Our colleagues in the electronic media compound issues associated with membership of the Guild. Virtually everyone in the News Department or related units is one editor or another such that almost every journalist in this divide is an editor! In the print arm, it is much more streamlined and transparently so—not shrouded in some nomenclatural mumbo-jumbo! The leadership of Funky baby should find a way of cleaning the Augean stables lest we ridicule ourselves in the courts of other professionals. Of all the copious contestants in the last election who kept bombarding my handset with campaign messages, only Funke and one Agboh deemed it fit to send notes of appreciation for voting them into their respective offices. It confirms their sterling character and signs of anticipatory profound service unlike their indifferent co-contestants who did not bother about gratitude. I wish both of you greater heights even beyond the Guild. As for Funke, I see her becoming the Deputy Governor, if not the Governor, of the State of Osun in 2023. And so shall it be.
As I pointed out in the article precedent to this when she was elected the Guild’s president two years ago, Funke has gone beyond the thresholds of her predecessors put together. This summation is based on her record of service succinctly delivered to us at the conference a fortnight ago. I have no doubt that she will consolidate on that unprecedented profile of hers that has elevated our union from redundancy to activism and visibility.
If not that she was running an accountable “government”, I would have raised eyebrows about her increasing youthfulness, pulchritude, vivaciousness, delectableness, modest opulence and the unconscious conversion of her Romanesque residence to a posh and an exotic private automobile assemblage with only Bugatti car worth 9.5 million pounds yet to be added! I can now understand why my pal of over four decades, Kenneth Ugbechie, is publicly craving for a romantic, but innocuous, embrace from this woman of valour and invaluableness. He wants her exponential wealth and emotional currency to rub off on him! Funky, I no trust Ken in these matters of the heart! Be circumspect!

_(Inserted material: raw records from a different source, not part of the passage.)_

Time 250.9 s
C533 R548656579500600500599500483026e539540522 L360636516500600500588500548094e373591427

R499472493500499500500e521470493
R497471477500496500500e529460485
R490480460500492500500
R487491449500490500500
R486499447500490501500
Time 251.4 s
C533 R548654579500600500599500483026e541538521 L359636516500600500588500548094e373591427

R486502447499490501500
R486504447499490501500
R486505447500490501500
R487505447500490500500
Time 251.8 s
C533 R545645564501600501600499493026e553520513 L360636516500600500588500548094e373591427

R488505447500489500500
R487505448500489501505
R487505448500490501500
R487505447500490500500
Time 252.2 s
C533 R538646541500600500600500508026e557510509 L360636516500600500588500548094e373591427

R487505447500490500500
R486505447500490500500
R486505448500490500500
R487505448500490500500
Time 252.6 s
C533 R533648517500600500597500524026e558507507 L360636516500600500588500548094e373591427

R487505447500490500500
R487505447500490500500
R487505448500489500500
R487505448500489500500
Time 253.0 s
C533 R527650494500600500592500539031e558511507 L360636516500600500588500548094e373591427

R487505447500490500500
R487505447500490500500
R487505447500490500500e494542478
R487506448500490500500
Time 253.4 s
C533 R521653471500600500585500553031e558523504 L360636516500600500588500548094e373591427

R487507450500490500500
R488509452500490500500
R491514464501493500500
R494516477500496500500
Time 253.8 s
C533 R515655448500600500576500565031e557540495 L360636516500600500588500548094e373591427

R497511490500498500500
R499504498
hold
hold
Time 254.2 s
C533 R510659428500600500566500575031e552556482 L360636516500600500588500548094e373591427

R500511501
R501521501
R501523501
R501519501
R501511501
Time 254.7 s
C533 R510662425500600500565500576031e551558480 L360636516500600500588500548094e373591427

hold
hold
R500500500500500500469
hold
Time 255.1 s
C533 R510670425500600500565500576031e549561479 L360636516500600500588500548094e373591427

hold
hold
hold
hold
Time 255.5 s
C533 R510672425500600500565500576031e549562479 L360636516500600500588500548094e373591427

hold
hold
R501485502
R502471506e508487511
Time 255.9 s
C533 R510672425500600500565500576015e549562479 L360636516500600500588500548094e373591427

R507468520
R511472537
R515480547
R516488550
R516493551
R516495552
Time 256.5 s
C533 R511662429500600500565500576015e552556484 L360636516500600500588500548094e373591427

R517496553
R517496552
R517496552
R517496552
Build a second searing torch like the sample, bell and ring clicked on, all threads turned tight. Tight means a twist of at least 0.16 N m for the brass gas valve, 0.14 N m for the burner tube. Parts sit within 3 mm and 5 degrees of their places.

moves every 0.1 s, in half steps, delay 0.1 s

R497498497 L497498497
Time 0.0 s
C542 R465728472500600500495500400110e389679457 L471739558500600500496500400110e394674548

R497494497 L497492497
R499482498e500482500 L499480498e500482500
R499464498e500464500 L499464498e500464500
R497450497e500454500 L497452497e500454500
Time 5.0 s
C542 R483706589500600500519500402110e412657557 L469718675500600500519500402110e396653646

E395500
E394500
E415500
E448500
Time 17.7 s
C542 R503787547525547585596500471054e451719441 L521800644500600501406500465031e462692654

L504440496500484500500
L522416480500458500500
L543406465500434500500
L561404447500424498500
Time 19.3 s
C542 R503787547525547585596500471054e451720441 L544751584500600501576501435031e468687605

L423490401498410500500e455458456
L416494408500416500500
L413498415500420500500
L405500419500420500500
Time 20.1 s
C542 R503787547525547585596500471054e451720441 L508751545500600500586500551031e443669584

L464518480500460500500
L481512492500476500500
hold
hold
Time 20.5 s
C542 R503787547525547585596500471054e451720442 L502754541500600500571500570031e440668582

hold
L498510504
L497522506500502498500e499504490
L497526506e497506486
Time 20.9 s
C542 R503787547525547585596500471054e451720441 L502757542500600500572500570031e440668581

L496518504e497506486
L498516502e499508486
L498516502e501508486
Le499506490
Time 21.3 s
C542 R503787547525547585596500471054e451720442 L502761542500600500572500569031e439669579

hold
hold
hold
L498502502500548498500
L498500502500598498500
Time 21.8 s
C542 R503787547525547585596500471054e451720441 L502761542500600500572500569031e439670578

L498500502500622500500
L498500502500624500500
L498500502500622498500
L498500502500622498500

It is obvious that Funke Egbemode will take the Guild to virgin (no pun intended) heights that no past president ever explored. Her task is made easier by the competency and capacity of her executive whose loyalty and commitment I can vouch for with my “loot” (go tell EFCC!) in two second-tier banks and other fixed assets—blow your own trumpet! Haven’t I come a long way from the heyday of the Daily Times of yore?
I wish ever-radiant Funky Mama an even more eventful second term far better than the landmark accomplishments and promise of her first term. Our God that is ever faithful and awesome will lead you from the Editors’ House to Government House in the State of Osun. That is my vision for you. And so shall it be. Remember me when you get to your paradise wherever, whenever, whatever…! Reciprocity awaits you, too, if I get there before you! We are almost there, by God’s grace. Cheers.